無論海面之上的風暴如何肆虐洶涌,這層半浸沒在亞空間中的“底艙”都一如既往的安靜——破碎的船殼結構仍舊靜靜地漂浮在虛無中,來自亞空間的混沌流光在船殼的巨大裂縫間無序流淌,一個世紀前如此,一個世紀之后的今天仍然如此。
鄧肯慢慢來到了這層破碎船艙的中間,站在那道最大的裂縫旁。
阿加莎的身影從他身旁升起,帶著一絲謹慎開口:“這樣真的可以?”
鄧肯低下頭,注視著自己腳下的裂縫,以及裂縫中的流光。
“失鄉號曾經的龍骨是用席蘭蒂斯的樹枝打造的,而后,薩斯洛卡的脊椎取代了那根龍骨,并以‘夢境之王’的權柄,將被亞空間吞噬的失鄉號以‘虛實轉換’的方式再一次塑造出來,因此從某種意義上——失鄉號就是另一個席蘭蒂斯。”
他慢慢彎下腰,將那塊木方放在面前的地面上。
“記憶與夢境,薩斯洛卡在虛與實的疆域中徘徊,祂在夢中創造了席蘭蒂斯,又在夢中重構了失鄉號,祂從自己的記憶中抽取了一切,但唯一的問題是,祂不記得自己——祂甚至不知道自己會做夢。”
鄧肯將手指輕輕點在那塊木方表面。
一簇幽綠的火光在木塊一角跳躍著升騰起來,幾乎眨眼間便將整塊木頭吞噬,在迅猛的靈體烈焰中,它呈現出了與鄧肯此刻的軀體一樣的、幽靈般虛幻透明的質感。

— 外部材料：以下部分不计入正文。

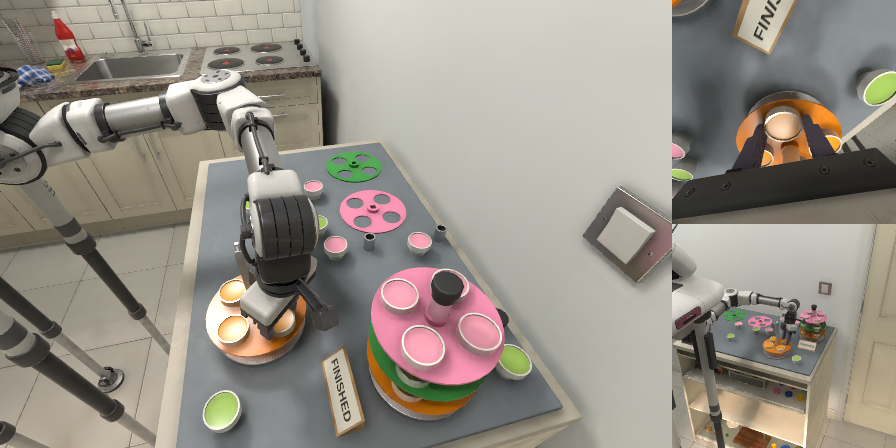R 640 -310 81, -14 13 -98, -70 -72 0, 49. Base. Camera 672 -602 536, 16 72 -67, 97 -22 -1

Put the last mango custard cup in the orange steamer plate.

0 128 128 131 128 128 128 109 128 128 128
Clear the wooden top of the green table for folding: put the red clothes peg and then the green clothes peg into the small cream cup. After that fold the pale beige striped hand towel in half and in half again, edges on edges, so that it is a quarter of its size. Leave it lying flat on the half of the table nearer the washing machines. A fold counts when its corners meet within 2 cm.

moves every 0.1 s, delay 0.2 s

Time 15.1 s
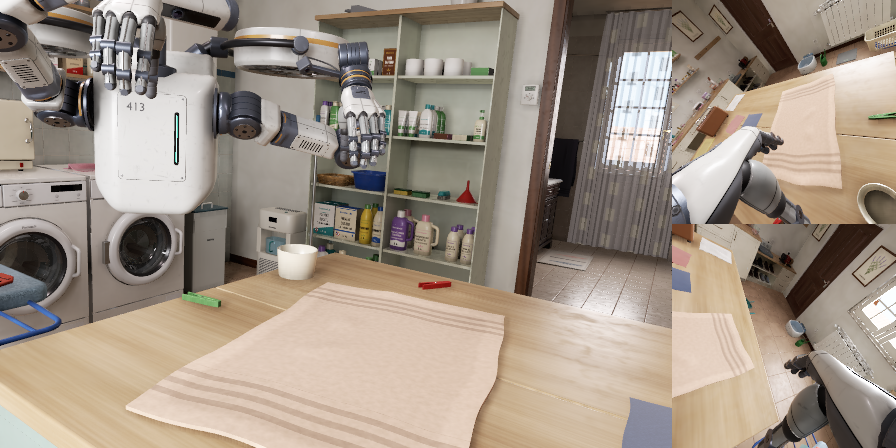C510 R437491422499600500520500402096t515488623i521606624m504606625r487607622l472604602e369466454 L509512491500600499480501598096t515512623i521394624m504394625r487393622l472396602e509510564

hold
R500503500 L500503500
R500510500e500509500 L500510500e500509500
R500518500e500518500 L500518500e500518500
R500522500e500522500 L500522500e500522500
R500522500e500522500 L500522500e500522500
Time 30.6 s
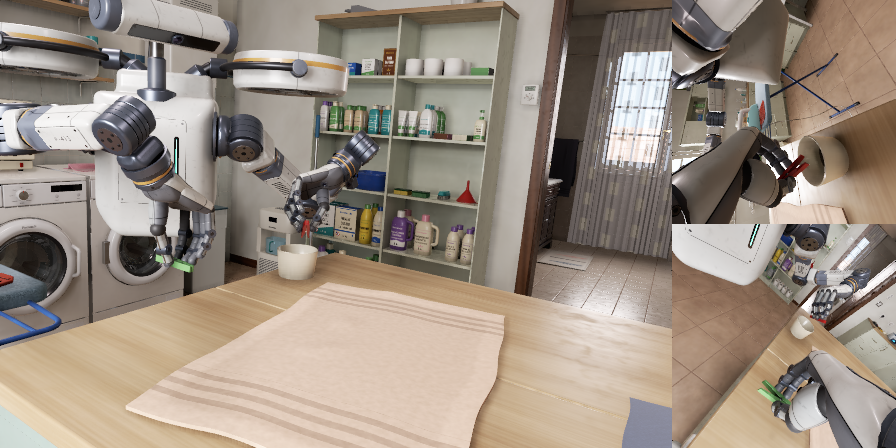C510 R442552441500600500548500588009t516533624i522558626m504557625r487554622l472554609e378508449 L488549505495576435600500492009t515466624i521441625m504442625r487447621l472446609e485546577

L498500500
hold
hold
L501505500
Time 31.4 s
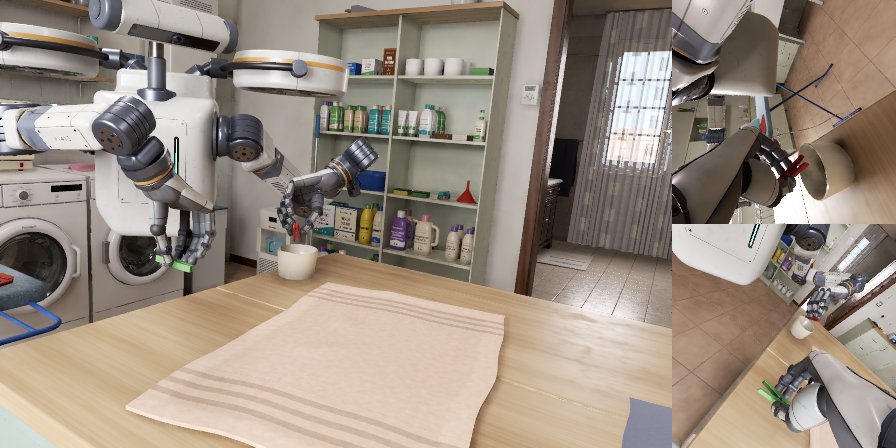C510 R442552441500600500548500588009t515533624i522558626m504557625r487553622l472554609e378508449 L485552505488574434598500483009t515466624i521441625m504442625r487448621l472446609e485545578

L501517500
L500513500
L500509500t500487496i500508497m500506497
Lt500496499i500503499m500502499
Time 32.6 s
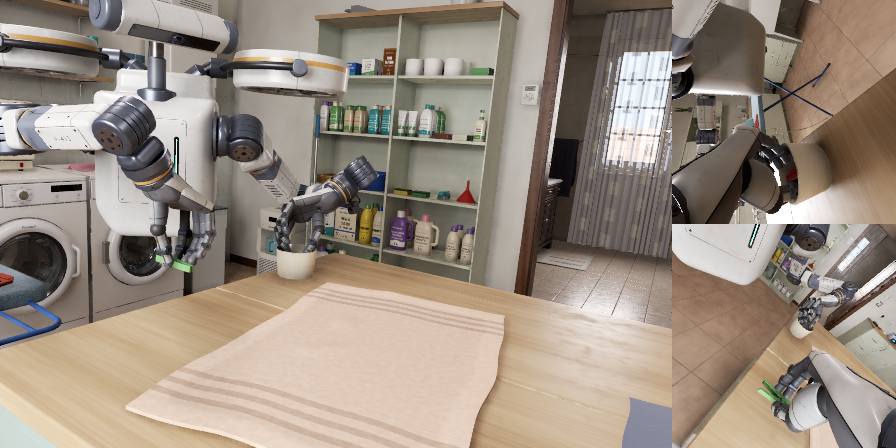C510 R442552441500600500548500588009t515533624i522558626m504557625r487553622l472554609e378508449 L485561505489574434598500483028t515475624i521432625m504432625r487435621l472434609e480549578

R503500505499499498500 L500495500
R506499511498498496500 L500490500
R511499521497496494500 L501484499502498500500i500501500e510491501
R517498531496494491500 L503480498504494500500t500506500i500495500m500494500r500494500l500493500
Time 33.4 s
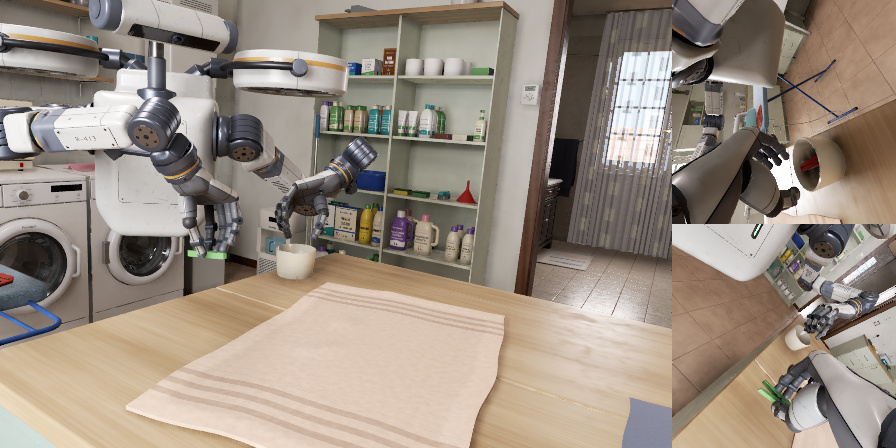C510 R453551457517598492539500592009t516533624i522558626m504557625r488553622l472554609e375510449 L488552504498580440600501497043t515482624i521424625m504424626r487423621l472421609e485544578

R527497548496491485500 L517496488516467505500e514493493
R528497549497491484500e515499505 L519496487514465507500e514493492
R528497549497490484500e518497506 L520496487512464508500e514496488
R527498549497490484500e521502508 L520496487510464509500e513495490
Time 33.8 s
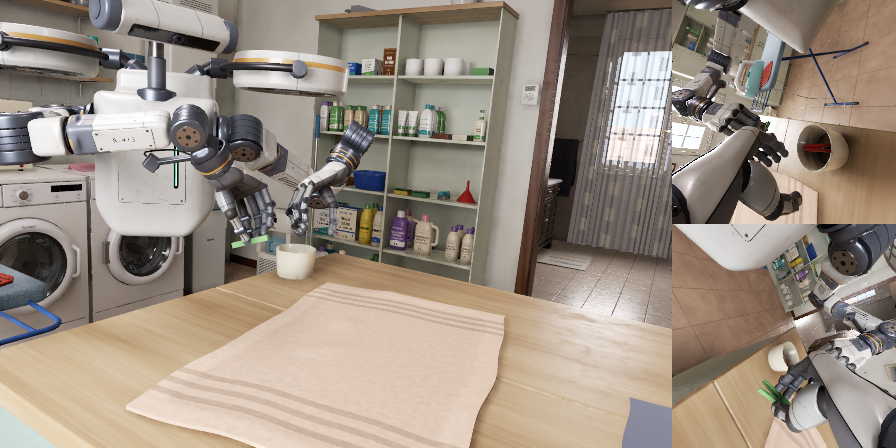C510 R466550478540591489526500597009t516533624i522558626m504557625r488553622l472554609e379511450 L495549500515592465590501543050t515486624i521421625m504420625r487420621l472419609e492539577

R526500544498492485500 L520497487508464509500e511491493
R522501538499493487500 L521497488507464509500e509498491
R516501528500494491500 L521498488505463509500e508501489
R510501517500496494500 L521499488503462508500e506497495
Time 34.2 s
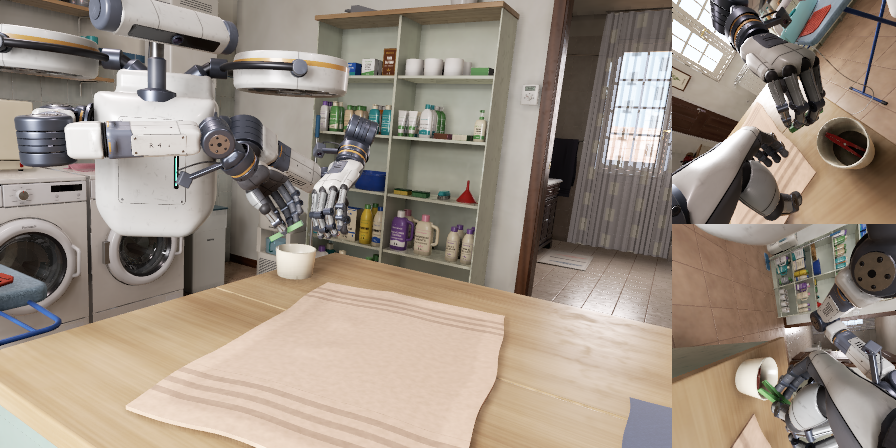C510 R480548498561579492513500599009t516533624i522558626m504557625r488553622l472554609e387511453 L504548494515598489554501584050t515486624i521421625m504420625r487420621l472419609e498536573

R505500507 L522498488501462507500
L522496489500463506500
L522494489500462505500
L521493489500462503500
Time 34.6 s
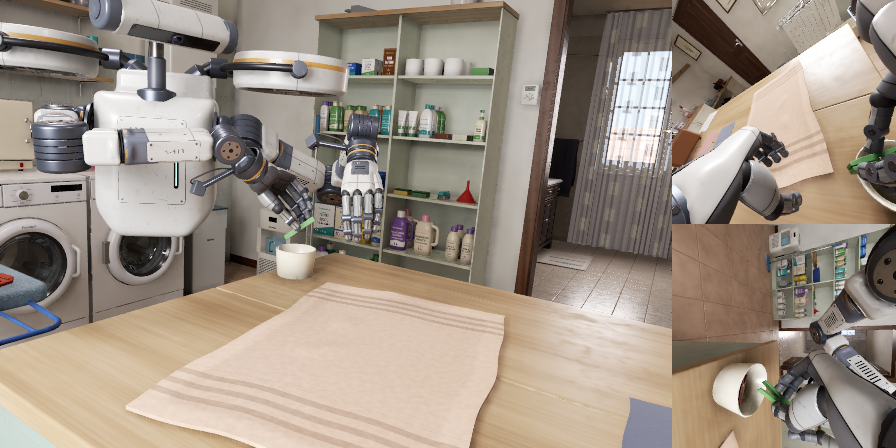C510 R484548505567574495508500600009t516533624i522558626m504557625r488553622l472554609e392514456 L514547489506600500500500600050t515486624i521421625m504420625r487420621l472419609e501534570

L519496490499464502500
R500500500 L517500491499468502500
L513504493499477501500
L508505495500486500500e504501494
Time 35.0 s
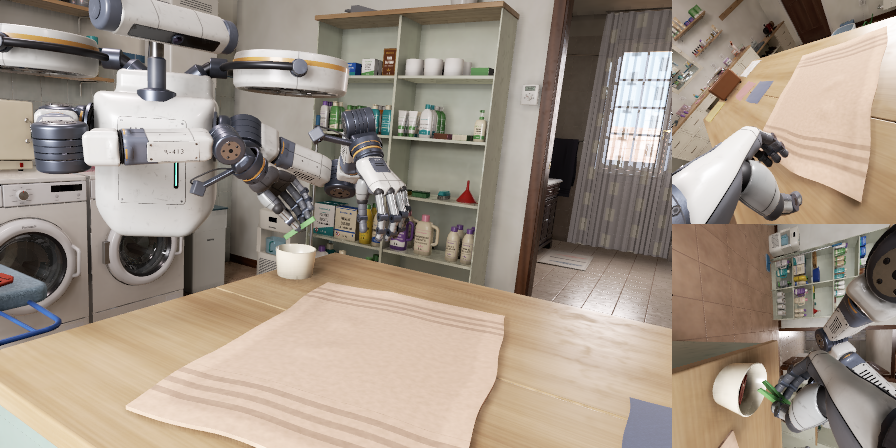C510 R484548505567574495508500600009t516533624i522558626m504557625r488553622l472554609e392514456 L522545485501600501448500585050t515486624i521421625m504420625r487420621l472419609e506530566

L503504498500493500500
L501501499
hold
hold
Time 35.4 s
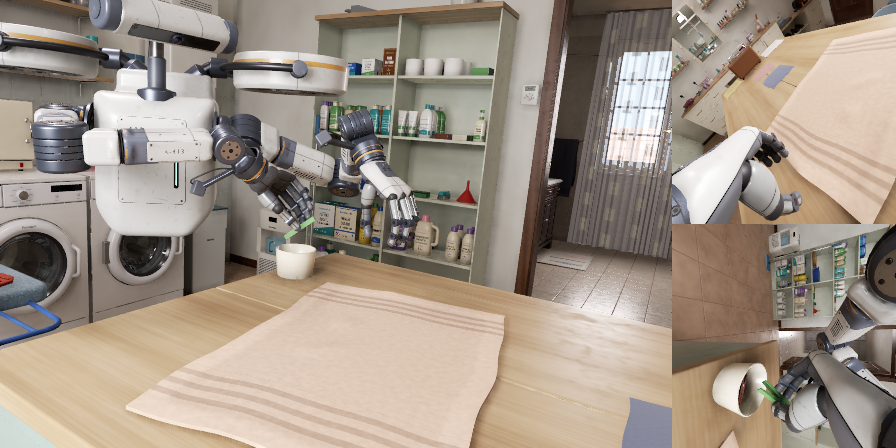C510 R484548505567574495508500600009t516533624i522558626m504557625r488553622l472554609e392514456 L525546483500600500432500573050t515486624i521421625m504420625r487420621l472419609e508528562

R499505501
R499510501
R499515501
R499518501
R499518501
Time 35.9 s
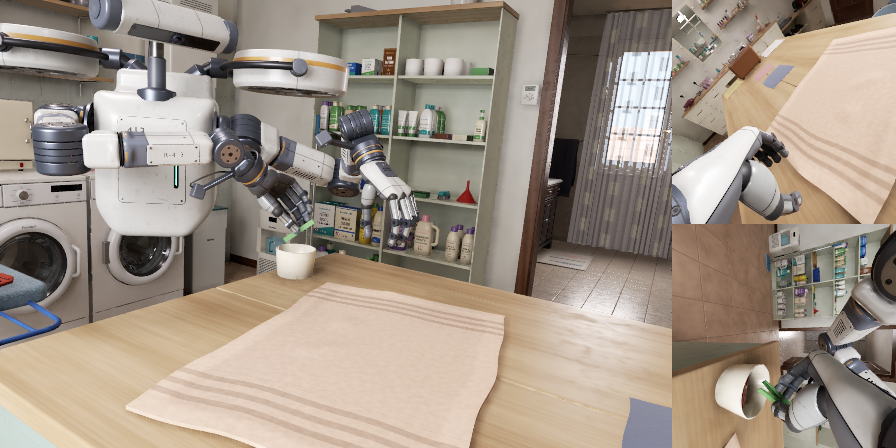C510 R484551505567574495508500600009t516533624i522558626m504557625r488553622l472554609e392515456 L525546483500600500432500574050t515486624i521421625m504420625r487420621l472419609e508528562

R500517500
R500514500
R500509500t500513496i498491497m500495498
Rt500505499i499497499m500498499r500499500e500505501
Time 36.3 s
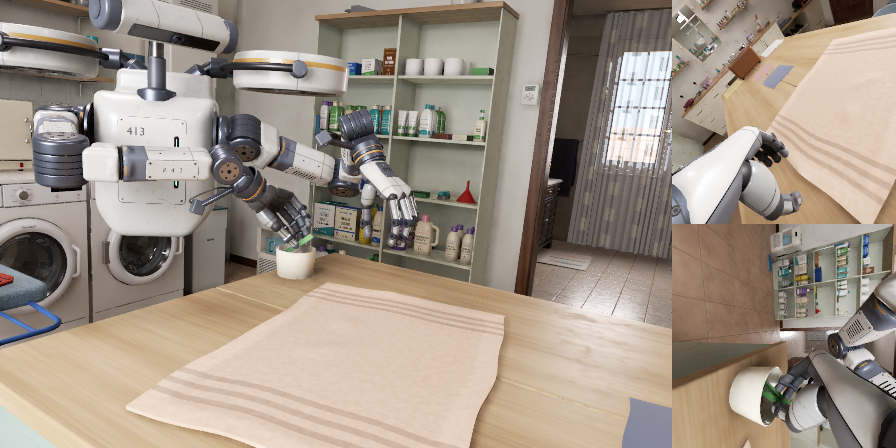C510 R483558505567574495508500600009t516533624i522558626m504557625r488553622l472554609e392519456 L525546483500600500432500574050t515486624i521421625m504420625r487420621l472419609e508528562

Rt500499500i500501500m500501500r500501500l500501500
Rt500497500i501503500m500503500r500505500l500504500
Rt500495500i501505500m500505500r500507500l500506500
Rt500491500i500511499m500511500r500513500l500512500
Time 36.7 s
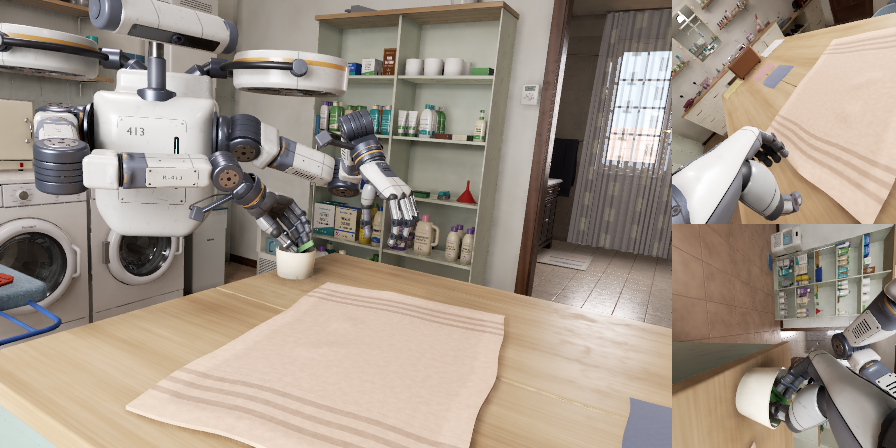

“薩斯洛卡是最初的‘無夢者’——最離經叛道的學說中,其實蘊含著最簡單的真相。”
鄧肯站起身,一腳將那塊熊熊燃燒的木方踢向那道通往亞空間的裂隙。
它翻滾著從船殼邊緣墜落,幾乎眨眼間便消失在那片昏暗混沌的空間中,消失在起伏錯亂的流光里。
一種怪異的吱嘎聲開始從遠方傳來。
“所以我們進入席蘭蒂斯夢境深處的關鍵根本不是把席蘭蒂斯喚醒——席蘭蒂斯已經醒了,她根本不需要喚醒。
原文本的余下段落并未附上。